あれでも、とシンハは先ほどのやり取りを思い出す。ナリタカと名乗った招獣の前では冷静を装っていたようだ。その退室と同時にたがが外れたように怒りが表面化した。
「たかだか衛兵数人を相手に、なんなく取り押えられ、肩を外された挙句に悲鳴まであげる始末・・・・あんなものが招獣だとでもいうのかっ!」
イリューシャの気性は激しい。人前ではそれを隠す事を知っていたが、九年来の付き合いともなれば、良くも悪くも遠慮がない。
しかし、無理もないとも思う。文字通り血の滲むような思いをして、数々の失敗と執念の果てに、ようやく召還に成功したと喜んだのは束の間、肝心の招獣がアレでは平静を保てというほうが難しい。
人間の姿をしたものが招獣として召還される事自体、魔術史上、類例をみない珍事であるらいが、仮に人型であったとしても屈強な戦士や老練な魔術師や、せめて普通の成年男子であれば多少なりとも救われたというものだ。

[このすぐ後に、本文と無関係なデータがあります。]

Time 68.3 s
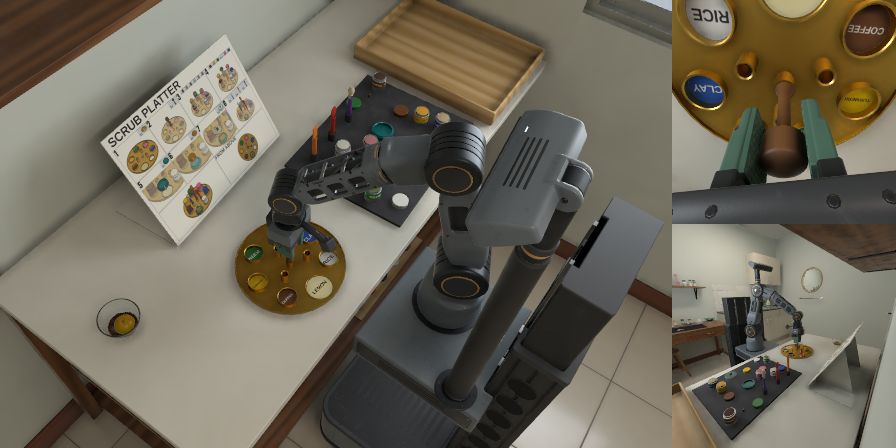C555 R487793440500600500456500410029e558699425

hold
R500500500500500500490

もっとも、それもイリューシャの召還したものがまごうことなく招獣だと仮定した場合だ。疑問は残る。アレは本当に招獣なのか、という疑問。恐らくはイリューシャ自身が一番痛切にその答えを求めている。
「話してみれば、やれ、ここはどこだ、お前は誰だ、だのと埒もあかぬ戯言ばかり。飲み込みも悪ければ、人の話を聞く気もないとしか思えない。加えて、あの細い腕や女だか男だか分からない軟弱な顔つきはなんだ」
つい先刻まで彼が座っていた長椅子の上に目線をやって、シンハはあどけなさの残る少年の顔を脳裏に描き出した。

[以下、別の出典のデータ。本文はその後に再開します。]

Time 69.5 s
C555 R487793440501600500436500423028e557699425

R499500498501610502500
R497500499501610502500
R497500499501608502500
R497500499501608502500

人間の子供・・・・そうとしか言いようのない外見と、それを裏切らない内面が切羽詰まった様子を通して見え隠れしていた。怒り、わめき、取り乱す様を一つ一つ、つぶさに観察するにつけ、彼が単に模しているのではなく、正に人間そのものでしかない、という印象は余計に拭いがたくなっていった。擬態だとしたら大したものだ。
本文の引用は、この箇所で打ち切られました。